Ceph Architecture Understanding

0. introduce  

Ceph is an open source distributed file system. Because it also supports block storage and object storage, it is naturally used as the entire storage backend of cloud computing framework openstack or cloudstack . Of course, it can also be used as storage alone, such as deploying a set of clusters as object storage, SAN storage, NAS storage, etc. Many companies at home and abroad have proved that ceph block storage and object storage are reliable. This article hopes to analyze the entire architecture of ceph in a simple way through my own understanding .

1. Architecture overview  

 

1.1 Support interface

Object storage: radosgw, compatible with S3 interface. Upload and download files through rest api .

Filesystem: posix interface. The ceph cluster can be seen as a shared file system mounted locally.

Block storage: ie rbd . There are two ways to use kernel rbd and librbd . Snapshots and clones are supported. It is equivalent to a hard disk hanging locally, and the usage and purpose are the same as the hard disk.

1.2 Advantages

There are many distributed file systems, and ceph has the following advantages over others:

1.2.1 Unified Storage

   Although the bottom layer of ceph is a distributed file system, the interface supporting objects and blocks is developed in the upper layer. Therefore, in open source storage software, it is possible to unify the rivers and lakes. As for whether it will last forever, I don't know.

1.2.2 High scalability

    In other words, it is easy to expand and has a large capacity. Able to manage thousands of servers, EB -level capacity.

1.2.3 Strong reliability

Supports multiple strongly consistent replicas, EC . Replicas can be stored in mainframes, racks, computer rooms, and data centers. So safe and reliable.

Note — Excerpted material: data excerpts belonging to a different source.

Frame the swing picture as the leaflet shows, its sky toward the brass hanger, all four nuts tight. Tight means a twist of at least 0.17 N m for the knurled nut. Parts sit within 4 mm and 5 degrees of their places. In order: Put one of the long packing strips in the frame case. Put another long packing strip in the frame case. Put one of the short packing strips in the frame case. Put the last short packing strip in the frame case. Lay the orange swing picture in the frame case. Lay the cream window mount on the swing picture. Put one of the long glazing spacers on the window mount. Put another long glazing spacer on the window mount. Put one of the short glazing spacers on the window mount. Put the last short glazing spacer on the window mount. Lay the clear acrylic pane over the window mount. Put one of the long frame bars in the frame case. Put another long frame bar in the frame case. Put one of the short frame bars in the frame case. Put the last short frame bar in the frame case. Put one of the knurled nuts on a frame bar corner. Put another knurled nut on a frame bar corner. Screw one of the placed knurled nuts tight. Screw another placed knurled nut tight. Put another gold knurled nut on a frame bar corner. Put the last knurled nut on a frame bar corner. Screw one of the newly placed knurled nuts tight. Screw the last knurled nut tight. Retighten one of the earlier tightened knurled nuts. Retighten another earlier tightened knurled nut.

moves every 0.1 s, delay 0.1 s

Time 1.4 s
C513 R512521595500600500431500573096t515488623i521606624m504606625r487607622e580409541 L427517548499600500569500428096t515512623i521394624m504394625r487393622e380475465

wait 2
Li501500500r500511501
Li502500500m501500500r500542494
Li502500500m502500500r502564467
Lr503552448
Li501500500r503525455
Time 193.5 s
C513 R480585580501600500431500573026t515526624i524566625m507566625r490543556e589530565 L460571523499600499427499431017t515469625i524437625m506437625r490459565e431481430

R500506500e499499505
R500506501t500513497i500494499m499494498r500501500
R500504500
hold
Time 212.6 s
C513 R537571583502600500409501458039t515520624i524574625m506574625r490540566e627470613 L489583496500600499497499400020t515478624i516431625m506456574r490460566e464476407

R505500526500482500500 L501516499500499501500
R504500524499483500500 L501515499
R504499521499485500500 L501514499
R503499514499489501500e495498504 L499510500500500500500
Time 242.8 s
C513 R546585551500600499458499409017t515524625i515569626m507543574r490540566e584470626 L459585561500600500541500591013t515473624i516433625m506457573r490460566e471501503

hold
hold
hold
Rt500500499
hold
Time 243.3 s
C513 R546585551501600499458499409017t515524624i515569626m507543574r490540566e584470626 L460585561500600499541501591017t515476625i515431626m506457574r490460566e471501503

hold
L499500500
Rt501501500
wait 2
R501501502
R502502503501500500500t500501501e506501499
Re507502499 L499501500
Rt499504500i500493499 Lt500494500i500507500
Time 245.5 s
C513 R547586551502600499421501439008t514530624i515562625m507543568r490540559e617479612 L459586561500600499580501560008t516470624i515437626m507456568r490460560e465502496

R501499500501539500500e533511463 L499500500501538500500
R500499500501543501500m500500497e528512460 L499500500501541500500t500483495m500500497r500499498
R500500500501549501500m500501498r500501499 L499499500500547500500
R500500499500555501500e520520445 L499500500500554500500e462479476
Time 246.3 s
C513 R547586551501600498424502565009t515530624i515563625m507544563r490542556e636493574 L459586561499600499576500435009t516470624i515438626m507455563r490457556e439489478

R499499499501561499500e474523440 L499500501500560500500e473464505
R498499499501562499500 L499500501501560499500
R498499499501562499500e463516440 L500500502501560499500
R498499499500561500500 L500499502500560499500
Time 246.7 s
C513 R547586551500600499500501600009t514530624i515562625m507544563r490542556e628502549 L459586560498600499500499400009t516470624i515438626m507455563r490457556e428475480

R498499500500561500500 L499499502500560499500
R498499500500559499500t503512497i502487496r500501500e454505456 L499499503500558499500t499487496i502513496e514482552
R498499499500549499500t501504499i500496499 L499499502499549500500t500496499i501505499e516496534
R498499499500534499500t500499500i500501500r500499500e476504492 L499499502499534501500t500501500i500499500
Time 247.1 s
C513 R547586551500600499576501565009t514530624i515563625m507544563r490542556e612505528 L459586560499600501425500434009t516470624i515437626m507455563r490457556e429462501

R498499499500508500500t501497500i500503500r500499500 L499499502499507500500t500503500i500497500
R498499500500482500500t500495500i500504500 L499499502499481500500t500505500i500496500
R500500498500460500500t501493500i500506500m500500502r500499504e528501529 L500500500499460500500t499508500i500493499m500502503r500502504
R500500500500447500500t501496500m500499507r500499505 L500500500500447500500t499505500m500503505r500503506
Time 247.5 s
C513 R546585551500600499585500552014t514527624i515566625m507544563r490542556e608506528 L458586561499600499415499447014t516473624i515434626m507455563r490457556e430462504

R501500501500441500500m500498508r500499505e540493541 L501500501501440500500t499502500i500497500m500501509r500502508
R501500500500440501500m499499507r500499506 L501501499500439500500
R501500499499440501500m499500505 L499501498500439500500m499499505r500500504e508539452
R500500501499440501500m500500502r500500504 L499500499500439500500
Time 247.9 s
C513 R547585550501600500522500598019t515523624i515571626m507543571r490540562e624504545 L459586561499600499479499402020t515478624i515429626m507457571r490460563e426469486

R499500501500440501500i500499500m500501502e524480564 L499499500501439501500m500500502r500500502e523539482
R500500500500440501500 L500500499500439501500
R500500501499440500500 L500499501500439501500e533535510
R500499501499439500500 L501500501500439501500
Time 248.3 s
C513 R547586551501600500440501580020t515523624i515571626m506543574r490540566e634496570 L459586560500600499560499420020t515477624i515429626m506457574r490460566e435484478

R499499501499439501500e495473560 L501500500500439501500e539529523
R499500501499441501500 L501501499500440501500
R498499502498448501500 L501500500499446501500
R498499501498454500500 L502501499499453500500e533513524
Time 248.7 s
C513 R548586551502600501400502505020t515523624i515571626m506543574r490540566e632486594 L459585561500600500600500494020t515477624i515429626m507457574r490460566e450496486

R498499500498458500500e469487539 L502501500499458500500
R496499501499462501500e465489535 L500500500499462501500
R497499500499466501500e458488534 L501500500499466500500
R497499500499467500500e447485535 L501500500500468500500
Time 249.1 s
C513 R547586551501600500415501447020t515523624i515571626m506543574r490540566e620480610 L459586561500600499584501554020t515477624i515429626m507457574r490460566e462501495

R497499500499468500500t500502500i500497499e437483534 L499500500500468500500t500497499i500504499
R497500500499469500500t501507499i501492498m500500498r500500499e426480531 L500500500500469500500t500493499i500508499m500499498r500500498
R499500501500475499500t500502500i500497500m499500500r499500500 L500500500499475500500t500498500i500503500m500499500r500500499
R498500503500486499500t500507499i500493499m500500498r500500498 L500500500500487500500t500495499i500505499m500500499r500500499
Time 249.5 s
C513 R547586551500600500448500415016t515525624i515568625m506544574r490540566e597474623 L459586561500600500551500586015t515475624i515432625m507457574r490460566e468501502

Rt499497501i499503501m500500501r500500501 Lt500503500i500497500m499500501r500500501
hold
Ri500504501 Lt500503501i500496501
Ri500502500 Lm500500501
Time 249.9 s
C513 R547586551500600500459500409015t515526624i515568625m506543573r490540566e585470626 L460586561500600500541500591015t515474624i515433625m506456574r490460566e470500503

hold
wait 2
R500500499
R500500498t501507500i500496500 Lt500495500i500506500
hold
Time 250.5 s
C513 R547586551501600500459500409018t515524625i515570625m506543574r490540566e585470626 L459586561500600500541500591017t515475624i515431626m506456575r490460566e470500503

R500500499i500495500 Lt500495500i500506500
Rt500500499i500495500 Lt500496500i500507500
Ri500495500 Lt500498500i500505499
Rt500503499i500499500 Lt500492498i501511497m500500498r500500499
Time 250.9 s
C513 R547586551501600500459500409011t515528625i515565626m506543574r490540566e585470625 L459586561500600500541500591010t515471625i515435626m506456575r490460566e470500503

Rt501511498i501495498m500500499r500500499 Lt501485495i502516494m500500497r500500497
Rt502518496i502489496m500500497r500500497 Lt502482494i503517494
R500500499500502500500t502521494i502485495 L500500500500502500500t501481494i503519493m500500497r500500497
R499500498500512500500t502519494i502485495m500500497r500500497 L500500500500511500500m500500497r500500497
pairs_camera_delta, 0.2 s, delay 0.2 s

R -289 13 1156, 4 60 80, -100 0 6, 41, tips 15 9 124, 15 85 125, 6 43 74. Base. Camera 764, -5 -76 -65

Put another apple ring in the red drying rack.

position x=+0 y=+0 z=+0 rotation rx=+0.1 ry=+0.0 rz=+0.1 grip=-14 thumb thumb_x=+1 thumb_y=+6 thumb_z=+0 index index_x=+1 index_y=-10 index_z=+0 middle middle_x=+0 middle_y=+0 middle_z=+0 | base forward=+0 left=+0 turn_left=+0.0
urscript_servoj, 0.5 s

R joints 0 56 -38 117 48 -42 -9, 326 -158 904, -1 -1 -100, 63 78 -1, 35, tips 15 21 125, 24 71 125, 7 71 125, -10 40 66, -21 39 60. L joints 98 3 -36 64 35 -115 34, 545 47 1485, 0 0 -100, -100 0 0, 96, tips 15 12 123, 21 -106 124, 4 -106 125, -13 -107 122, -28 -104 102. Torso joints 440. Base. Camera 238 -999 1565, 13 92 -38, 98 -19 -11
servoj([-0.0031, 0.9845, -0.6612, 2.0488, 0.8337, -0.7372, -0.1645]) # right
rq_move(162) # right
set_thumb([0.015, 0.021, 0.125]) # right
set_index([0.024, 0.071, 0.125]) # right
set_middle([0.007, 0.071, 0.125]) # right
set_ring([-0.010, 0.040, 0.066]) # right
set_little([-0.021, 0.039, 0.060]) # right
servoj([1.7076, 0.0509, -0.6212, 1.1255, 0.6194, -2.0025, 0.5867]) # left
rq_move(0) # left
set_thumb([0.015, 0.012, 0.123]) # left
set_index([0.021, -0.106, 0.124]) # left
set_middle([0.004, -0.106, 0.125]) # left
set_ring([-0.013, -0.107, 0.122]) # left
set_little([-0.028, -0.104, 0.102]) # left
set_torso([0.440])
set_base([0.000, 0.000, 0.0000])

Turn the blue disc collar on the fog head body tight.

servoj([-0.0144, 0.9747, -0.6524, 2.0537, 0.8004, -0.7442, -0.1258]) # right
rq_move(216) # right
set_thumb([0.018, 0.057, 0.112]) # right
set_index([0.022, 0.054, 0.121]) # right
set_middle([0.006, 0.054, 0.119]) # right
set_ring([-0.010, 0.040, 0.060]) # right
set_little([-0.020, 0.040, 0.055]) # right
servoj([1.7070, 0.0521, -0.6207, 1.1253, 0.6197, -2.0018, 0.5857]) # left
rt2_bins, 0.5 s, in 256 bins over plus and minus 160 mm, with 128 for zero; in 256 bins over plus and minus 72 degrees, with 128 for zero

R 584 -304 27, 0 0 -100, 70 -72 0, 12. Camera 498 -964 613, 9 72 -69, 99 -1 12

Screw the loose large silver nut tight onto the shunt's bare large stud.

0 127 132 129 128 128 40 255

Storage nodes are self-managing and self-healing. No single point of failure, strong fault tolerance.

1.2.4 High Performance

Because there are multiple copies, it can be highly parallelized when reading and writing operations. In theory, the more nodes, the higher the IOPS and throughput of the entire cluster. Another point is that the ceph client reads and writes data directly and interacts with the storage device (osd)  . No metadata server is required in block and object storage.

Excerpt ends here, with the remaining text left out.